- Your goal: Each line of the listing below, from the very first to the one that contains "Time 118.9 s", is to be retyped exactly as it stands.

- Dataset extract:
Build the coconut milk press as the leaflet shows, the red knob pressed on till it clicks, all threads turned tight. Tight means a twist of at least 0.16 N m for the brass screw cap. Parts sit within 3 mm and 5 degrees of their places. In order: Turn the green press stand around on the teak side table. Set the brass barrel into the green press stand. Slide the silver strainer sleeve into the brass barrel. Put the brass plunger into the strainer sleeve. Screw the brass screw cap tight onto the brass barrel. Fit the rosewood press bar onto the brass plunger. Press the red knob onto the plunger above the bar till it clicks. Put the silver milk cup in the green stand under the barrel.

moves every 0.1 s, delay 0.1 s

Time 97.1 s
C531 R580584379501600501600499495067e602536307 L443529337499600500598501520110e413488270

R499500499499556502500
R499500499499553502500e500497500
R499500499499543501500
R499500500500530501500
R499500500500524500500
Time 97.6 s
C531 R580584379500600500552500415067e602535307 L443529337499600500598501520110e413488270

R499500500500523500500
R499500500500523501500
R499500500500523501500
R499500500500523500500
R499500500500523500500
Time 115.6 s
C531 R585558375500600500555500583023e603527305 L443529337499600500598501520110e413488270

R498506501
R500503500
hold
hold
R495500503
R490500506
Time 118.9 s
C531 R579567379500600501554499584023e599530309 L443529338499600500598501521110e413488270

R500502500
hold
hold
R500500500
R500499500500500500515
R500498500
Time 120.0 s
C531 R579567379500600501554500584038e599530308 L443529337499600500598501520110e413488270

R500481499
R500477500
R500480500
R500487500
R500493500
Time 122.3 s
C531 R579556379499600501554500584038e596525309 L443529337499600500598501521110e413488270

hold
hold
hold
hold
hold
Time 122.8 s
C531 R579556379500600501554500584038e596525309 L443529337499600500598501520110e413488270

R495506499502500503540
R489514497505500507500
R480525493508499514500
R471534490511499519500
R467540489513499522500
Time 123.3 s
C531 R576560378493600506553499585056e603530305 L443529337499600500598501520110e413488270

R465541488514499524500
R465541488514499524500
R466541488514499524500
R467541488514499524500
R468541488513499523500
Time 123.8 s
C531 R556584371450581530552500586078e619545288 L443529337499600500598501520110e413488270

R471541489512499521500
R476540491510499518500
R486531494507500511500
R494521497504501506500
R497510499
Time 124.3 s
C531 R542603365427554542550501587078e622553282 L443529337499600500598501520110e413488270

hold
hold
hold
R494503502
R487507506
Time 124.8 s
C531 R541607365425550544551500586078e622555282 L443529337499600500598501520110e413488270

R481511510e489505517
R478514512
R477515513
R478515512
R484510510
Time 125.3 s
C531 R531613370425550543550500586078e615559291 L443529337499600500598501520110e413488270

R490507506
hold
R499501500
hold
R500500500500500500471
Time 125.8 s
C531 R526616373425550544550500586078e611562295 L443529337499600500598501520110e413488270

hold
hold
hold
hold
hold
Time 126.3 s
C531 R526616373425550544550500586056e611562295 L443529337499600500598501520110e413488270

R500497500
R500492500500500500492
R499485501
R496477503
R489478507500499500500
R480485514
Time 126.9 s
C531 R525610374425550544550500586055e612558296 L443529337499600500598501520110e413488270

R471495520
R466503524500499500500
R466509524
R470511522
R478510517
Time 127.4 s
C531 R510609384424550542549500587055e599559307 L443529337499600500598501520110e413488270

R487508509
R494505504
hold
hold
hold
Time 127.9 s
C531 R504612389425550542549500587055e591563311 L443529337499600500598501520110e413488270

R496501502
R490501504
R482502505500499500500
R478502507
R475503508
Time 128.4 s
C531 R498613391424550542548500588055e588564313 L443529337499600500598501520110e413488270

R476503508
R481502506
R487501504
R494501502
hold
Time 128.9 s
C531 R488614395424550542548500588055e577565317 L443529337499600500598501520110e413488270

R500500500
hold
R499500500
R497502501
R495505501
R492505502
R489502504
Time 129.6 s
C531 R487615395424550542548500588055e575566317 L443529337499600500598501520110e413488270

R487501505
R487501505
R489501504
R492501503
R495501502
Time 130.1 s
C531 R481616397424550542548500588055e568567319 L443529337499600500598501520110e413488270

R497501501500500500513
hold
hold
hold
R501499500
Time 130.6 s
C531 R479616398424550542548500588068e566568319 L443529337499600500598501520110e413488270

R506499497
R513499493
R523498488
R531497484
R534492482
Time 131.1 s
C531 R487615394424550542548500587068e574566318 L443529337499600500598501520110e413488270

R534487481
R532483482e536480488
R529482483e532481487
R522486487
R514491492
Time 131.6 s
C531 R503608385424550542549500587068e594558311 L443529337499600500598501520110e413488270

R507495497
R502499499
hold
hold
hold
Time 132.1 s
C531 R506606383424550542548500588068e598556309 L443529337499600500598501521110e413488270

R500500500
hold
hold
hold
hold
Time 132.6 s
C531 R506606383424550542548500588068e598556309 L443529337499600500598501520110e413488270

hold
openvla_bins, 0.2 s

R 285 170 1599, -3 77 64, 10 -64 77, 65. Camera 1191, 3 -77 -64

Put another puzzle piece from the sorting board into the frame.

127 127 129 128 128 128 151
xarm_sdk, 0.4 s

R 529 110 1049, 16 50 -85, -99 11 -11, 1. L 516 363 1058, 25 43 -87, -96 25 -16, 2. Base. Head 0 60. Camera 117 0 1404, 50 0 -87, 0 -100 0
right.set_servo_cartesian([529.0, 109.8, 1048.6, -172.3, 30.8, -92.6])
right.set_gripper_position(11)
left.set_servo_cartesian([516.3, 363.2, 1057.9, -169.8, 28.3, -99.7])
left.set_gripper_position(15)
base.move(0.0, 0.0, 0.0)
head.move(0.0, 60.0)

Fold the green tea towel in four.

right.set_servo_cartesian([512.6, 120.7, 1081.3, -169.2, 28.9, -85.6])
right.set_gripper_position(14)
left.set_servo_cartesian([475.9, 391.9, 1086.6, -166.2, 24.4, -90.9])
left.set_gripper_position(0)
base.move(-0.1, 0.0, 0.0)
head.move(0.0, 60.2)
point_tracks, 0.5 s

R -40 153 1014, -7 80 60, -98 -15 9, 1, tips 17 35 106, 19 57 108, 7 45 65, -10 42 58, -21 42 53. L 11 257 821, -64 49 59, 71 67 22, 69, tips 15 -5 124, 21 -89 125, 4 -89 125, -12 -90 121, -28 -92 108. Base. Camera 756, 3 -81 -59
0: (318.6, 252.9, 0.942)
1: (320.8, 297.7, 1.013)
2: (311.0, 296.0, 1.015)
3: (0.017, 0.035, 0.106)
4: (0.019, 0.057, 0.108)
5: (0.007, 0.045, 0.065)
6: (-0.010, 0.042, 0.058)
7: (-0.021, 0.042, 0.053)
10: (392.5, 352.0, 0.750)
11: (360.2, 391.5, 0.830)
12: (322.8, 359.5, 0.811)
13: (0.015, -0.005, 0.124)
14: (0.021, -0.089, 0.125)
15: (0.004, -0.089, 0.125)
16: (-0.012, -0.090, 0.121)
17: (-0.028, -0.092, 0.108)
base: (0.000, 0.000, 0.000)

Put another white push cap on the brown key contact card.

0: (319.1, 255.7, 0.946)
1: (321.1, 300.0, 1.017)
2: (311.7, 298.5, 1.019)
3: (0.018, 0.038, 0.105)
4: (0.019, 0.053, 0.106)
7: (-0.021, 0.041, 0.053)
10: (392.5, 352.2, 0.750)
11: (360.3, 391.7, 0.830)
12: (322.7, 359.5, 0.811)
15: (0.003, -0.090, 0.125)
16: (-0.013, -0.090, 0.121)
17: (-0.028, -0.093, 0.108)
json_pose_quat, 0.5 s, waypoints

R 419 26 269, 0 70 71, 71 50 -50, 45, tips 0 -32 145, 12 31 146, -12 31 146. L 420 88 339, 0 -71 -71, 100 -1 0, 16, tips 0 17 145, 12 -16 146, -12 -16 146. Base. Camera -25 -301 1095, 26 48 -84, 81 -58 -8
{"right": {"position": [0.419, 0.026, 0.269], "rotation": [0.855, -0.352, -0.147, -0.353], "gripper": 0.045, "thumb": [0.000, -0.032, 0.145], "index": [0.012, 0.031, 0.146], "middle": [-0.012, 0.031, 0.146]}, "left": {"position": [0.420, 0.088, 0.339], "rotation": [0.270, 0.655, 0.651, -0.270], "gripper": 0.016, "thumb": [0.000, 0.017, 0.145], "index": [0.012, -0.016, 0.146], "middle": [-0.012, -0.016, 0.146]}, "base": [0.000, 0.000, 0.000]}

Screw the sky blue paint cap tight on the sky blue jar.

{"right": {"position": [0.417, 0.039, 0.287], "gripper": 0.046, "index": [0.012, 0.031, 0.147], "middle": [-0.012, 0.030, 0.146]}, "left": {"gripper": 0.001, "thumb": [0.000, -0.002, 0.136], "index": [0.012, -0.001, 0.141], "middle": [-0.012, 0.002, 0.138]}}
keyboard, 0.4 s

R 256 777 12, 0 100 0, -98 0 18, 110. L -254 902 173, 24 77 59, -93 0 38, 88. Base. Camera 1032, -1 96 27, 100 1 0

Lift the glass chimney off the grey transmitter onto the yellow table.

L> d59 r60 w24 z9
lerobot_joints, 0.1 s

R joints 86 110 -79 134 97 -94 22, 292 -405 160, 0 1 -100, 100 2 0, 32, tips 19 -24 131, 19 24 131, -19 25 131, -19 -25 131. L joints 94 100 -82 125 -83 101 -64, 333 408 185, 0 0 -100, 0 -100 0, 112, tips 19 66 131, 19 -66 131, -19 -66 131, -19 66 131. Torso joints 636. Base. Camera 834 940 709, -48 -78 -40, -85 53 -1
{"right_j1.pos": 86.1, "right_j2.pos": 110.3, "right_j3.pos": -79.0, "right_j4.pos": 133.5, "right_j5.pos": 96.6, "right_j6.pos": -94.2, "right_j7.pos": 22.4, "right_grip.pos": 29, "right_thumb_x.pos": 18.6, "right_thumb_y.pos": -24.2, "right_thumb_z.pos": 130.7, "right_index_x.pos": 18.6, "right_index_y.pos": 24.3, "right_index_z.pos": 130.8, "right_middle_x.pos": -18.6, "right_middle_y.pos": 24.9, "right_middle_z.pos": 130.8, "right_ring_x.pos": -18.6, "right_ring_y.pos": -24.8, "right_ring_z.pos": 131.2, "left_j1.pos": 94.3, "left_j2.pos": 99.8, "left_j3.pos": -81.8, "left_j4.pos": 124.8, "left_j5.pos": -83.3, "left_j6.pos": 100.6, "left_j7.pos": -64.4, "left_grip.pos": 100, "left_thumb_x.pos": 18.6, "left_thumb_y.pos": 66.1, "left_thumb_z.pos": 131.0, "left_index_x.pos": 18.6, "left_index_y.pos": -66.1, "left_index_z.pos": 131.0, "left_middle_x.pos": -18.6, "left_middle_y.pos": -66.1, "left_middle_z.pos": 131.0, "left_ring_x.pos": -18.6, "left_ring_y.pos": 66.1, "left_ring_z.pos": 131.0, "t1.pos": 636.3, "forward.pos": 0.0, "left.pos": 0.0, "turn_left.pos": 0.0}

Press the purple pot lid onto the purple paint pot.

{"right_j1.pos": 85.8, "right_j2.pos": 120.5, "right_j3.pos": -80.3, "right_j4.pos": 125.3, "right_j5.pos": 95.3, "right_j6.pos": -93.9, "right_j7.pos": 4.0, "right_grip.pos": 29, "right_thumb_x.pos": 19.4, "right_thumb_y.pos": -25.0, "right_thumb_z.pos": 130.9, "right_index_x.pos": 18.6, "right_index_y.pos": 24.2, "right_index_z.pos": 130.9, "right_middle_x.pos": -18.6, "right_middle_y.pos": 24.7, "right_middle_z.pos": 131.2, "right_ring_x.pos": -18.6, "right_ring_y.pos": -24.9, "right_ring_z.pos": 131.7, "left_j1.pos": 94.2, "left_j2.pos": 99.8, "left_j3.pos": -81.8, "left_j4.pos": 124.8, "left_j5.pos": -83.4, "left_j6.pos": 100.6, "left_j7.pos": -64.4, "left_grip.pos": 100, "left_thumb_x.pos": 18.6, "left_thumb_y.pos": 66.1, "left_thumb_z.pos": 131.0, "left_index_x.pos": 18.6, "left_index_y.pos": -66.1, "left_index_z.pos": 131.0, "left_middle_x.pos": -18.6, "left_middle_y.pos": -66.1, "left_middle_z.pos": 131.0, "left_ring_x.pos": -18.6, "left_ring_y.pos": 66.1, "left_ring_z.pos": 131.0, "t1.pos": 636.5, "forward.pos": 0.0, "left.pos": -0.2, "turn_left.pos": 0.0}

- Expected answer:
Build the coconut milk press as the leaflet shows, the red knob pressed on till it clicks, all threads turned tight. Tight means a twist of at least 0.16 N m for the brass screw cap. Parts sit within 3 mm and 5 degrees of their places. In order: Turn the green press stand around on the teak side table. Set the brass barrel into the green press stand. Slide the silver strainer sleeve into the brass barrel. Put the brass plunger into the strainer sleeve. Screw the brass screw cap tight onto the brass barrel. Fit the rosewood press bar onto the brass plunger. Press the red knob onto the plunger above the bar till it clicks. Put the silver milk cup in the green stand under the barrel.

moves every 0.1 s, delay 0.1 s

Time 97.1 s
C531 R580584379501600501600499495067e602536307 L443529337499600500598501520110e413488270

R499500499499556502500
R499500499499553502500e500497500
R499500499499543501500
R499500500500530501500
R499500500500524500500
Time 97.6 s
C531 R580584379500600500552500415067e602535307 L443529337499600500598501520110e413488270

R499500500500523500500
R499500500500523501500
R499500500500523501500
R499500500500523500500
R499500500500523500500
Time 115.6 s
C531 R585558375500600500555500583023e603527305 L443529337499600500598501520110e413488270

R498506501
R500503500
hold
hold
R495500503
R490500506
Time 118.9 s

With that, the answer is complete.